Las comidas gourmet son preparados por una simpática chef graduada en el Cordon Bleu de París para que uno se levante listo a trabajar a 'hielo traviesa' todo el día. Que al desayuno le pregunten si quiere los huevos con hongos portabella, y que recuerde que en la noche hay filet mignon con vino tinto, es algo que no cuadra con la logística de una estación antártica.
La rutina diaria, después del festín matutino, consiste en enfundarse en un voluminoso traje impermeable y abrigado que hace verse a cualquiera como una granada de mano, y seguir a los diferentes grupos de estudio en sus salidas de campo. Puesto que el único medio de transporte en Palmer son los botes de caucho inflables, hay que graduarse en usarlos bajo toda clase de condiciones climatológicas y rescates de emergencia, incluyendo armar refugios a la carrera en cualquier isla y reavivar a un paciente hipotérmico.
Las salidas de campo van desde avistamiento de ballenas jorobadas hasta mediciones de luz y temperatura en varios puntos del archipiélago, con un sofisticado sumergible robot; recolecciones diarias de muestras de agua y su posterior análisis en el laboratorio; estudios atmosféricos y observaciones del extraño pez antártico que en lugar de sangre roja tiene una sustancia anticongelante incolora. Quizás el equipo más carismático en Palmer son las dos biólogas que estudian las aves antárticas, especialmente los pingüinos adelia.
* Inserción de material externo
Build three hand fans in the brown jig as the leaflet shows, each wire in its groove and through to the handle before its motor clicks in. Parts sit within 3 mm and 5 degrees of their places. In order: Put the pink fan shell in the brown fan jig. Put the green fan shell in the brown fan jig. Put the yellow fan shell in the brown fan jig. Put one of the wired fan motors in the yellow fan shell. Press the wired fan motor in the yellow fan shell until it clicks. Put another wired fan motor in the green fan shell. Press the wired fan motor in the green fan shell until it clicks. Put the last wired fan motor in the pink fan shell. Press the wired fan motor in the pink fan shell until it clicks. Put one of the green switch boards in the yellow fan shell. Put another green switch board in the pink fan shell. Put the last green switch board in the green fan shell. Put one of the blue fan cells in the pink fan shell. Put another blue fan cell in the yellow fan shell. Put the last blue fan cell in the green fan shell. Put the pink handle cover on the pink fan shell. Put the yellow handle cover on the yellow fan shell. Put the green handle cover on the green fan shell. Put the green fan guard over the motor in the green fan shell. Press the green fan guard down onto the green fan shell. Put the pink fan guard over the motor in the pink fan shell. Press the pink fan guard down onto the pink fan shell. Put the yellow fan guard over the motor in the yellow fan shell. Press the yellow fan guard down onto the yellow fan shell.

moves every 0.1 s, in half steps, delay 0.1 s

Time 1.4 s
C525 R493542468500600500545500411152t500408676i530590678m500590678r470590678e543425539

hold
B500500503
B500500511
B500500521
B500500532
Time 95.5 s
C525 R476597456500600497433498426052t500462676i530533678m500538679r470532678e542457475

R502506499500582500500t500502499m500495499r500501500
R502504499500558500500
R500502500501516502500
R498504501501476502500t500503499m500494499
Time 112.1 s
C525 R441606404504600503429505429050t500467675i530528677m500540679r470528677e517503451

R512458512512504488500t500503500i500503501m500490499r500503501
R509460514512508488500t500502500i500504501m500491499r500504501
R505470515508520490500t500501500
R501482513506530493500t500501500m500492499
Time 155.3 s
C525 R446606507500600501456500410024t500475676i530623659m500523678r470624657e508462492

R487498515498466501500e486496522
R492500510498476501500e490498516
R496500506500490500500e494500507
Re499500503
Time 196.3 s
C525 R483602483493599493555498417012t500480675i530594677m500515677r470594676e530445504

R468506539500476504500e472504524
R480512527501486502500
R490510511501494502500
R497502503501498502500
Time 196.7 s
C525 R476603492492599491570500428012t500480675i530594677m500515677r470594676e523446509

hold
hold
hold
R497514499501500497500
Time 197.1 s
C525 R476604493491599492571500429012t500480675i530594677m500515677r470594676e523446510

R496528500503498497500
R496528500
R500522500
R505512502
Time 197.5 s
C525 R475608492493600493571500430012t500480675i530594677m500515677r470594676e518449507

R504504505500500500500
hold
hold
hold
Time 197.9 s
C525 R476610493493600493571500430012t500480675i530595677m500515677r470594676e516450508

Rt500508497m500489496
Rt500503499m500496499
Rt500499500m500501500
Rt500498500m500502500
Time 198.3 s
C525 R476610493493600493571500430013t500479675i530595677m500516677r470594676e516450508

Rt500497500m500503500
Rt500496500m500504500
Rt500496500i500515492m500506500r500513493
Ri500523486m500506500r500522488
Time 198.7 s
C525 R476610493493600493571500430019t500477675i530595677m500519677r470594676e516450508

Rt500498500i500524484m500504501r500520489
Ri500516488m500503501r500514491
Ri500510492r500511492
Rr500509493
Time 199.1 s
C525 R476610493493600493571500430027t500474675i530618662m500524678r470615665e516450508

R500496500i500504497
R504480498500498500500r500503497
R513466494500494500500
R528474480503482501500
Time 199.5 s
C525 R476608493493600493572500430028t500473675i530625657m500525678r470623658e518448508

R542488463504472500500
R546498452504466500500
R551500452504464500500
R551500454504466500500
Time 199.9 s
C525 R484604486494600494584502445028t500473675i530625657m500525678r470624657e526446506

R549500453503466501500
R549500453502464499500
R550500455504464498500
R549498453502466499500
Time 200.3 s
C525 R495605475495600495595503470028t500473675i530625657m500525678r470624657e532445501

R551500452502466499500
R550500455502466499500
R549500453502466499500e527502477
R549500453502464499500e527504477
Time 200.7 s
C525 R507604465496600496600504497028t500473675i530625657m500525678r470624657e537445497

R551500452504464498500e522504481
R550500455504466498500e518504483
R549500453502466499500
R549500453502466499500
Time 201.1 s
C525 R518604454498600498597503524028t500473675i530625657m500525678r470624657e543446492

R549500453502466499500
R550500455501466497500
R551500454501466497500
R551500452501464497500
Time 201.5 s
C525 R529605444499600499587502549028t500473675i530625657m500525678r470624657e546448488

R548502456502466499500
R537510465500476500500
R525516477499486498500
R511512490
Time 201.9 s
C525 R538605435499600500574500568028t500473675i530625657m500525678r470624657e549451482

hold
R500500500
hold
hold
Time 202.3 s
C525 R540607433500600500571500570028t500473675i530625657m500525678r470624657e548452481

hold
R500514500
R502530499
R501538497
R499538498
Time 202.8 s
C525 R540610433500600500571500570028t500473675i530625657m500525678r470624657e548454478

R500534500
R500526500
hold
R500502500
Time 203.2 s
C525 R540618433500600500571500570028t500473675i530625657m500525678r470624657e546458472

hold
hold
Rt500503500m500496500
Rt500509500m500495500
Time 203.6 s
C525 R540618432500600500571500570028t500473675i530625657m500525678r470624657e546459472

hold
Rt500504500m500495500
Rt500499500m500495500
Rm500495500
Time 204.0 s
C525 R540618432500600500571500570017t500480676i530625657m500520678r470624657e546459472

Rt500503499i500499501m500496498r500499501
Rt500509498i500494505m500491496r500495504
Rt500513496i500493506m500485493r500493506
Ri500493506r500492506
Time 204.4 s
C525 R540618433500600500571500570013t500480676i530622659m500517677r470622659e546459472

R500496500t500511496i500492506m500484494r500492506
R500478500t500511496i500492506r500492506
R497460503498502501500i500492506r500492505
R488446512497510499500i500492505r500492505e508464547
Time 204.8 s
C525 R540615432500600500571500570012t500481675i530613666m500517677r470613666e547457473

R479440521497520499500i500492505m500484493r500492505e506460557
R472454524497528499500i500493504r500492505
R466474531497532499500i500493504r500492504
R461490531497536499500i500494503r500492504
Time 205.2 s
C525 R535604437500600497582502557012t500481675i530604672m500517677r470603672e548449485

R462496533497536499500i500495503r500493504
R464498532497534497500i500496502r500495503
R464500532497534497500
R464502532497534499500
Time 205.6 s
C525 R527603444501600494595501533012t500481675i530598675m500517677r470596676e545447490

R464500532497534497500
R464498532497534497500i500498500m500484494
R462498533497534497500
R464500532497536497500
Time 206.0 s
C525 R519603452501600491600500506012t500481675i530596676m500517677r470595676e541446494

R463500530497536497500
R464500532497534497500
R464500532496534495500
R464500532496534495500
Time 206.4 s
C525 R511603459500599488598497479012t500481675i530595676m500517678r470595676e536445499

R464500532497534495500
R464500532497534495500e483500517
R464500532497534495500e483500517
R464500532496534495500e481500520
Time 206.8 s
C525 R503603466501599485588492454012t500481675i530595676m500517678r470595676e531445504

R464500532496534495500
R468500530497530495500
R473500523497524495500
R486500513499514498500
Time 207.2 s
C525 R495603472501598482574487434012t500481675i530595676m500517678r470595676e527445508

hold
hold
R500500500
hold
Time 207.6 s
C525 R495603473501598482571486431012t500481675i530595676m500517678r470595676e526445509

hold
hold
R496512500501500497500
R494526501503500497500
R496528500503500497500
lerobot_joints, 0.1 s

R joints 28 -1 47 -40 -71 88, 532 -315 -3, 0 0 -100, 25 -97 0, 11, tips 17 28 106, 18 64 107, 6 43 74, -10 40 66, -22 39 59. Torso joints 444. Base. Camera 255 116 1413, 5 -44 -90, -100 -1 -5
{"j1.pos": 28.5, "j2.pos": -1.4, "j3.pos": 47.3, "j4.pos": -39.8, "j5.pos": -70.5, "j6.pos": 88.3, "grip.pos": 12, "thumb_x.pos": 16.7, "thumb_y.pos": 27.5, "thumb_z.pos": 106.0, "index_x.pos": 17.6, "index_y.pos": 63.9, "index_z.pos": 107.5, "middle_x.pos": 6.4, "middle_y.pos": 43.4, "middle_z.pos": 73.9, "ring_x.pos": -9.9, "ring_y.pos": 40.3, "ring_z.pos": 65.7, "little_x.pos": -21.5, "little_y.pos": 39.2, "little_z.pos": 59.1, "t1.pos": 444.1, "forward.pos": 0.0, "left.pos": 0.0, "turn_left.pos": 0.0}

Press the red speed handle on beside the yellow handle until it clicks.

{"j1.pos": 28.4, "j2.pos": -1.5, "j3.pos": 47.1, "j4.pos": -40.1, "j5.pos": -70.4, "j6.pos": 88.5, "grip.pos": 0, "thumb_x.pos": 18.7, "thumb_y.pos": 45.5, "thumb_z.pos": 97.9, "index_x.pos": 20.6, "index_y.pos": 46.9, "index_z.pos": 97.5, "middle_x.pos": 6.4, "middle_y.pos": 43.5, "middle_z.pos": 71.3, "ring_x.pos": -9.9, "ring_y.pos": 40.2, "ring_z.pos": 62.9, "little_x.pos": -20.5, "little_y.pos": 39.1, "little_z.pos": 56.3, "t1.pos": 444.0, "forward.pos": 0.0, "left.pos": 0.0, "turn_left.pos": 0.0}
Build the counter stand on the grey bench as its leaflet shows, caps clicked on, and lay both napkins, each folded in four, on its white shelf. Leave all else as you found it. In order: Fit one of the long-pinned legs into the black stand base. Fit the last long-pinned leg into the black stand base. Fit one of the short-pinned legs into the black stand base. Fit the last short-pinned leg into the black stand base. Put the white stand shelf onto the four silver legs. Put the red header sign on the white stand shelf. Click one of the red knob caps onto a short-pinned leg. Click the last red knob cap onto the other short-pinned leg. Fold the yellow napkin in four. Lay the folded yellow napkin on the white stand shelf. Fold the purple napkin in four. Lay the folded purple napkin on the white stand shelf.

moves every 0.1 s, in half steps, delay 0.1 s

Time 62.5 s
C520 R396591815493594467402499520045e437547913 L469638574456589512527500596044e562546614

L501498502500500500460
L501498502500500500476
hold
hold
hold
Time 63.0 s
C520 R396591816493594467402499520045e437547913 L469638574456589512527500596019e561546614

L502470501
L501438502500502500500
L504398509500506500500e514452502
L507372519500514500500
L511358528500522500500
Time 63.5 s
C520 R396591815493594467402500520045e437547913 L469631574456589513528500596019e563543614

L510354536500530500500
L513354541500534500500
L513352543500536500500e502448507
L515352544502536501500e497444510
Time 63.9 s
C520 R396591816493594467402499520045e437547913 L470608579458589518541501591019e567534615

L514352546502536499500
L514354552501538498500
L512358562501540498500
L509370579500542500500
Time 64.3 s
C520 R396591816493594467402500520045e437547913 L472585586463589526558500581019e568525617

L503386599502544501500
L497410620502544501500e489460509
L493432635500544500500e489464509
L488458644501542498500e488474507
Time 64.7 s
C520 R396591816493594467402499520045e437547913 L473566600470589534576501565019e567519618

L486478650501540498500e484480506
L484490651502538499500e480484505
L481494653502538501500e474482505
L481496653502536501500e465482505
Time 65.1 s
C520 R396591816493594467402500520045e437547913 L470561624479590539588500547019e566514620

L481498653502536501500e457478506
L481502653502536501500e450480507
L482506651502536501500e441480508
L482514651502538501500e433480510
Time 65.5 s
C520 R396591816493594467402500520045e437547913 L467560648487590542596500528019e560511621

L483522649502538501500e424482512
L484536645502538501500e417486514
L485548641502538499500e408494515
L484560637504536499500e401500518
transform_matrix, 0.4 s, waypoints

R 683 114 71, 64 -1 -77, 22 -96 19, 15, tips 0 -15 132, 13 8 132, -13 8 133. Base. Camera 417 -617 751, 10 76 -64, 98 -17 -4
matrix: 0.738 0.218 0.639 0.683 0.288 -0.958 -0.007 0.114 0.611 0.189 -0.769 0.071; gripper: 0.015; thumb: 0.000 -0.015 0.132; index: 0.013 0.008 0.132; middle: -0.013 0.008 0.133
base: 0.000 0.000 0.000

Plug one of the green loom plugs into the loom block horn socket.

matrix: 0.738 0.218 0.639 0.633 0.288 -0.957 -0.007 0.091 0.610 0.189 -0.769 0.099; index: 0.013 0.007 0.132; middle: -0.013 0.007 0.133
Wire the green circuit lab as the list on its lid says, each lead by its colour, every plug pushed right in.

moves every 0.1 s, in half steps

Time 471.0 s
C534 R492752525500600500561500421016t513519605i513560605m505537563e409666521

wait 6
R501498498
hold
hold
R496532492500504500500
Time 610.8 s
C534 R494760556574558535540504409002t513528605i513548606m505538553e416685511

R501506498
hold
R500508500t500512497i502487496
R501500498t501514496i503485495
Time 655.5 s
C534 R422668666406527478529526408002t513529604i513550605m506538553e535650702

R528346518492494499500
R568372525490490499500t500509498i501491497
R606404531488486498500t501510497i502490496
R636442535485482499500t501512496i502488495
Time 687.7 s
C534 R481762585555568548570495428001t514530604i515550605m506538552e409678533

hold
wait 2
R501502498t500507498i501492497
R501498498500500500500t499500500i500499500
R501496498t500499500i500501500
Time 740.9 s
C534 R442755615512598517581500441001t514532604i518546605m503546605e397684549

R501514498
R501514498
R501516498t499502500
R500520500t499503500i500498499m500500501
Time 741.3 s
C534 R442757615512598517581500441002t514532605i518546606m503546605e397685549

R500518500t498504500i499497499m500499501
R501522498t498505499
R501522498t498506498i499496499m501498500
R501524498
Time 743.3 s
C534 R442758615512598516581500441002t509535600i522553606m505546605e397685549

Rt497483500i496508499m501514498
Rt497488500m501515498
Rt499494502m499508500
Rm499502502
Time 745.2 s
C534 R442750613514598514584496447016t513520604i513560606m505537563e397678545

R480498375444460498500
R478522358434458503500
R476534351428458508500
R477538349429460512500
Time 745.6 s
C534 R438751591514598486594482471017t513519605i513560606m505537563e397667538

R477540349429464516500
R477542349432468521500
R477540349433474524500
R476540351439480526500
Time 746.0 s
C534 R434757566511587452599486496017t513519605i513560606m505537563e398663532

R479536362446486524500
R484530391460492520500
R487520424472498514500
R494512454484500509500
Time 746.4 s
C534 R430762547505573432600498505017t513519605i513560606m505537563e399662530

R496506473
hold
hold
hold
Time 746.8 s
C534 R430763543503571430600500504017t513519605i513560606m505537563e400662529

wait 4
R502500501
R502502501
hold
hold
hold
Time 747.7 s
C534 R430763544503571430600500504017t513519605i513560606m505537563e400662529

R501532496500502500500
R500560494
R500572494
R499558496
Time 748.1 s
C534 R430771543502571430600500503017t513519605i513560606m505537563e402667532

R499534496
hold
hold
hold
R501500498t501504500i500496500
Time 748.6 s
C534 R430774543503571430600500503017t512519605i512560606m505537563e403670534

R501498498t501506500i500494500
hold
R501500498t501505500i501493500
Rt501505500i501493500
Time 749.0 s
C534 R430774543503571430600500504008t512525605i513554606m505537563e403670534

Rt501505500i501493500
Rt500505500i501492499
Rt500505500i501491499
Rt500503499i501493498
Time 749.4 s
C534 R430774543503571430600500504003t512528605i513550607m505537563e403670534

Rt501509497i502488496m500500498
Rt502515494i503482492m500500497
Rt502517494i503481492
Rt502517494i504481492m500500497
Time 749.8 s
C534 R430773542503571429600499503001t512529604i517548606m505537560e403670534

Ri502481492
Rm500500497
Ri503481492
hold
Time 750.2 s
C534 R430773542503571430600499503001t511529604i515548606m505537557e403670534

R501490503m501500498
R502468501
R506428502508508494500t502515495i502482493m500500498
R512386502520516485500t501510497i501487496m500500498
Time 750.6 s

Me unía a las 'pajareras', como las llaman en broma, siempre que les era posible. Entonces el día comenzaba a las 7 de la mañana y terminaba pasadas las 9 de la noche, aprovechando que en el verano austral hay 24 horas de luz. Las biólogas debían pesar y medir los polluelos de pingüino, hacer un censo de sus poblaciones y darse una idea clara del estado de salud de las colonias.
El espectáculo de una pingüinera es inolvidable: miles de estridentes gargantas chillando con fuerza operática, mientras sus dueños baten al aire pares de aletas cauchudas y caminan desde y hasta la costa contonéandose como niños con abrigos de invierno. Asombrosamente, padres e hijos reconocen sus voces en medio de la algarabía general.
La situación de los pingüinos adelia del Archipiélago Palmer es precaria; según los biólogos, están condenados a desaparecer de esta región del continente. Su existencia está atada a la capa de hielo marino, porque en su base es donde se reproduce el kril, y allí es donde pueden descansar y ponerse a salvo de las focas leopardo. El calentamiento también produce más nevadas durante el verano (por la humedad que se forma en la atmósfera). Al derretirse la nieve, el agua inunda los nidos de los adelias, matando los polluelos y los huevos.
Algunas especies se adaptan y otras sucumben. Es parte de la marea de cambios, unos incrementales y sutiles, otros obvios y agresivos que aprendí a identificar durante en este mes inolvidable de hacer ciencia en ese lugar tan especial que es Palmer Station.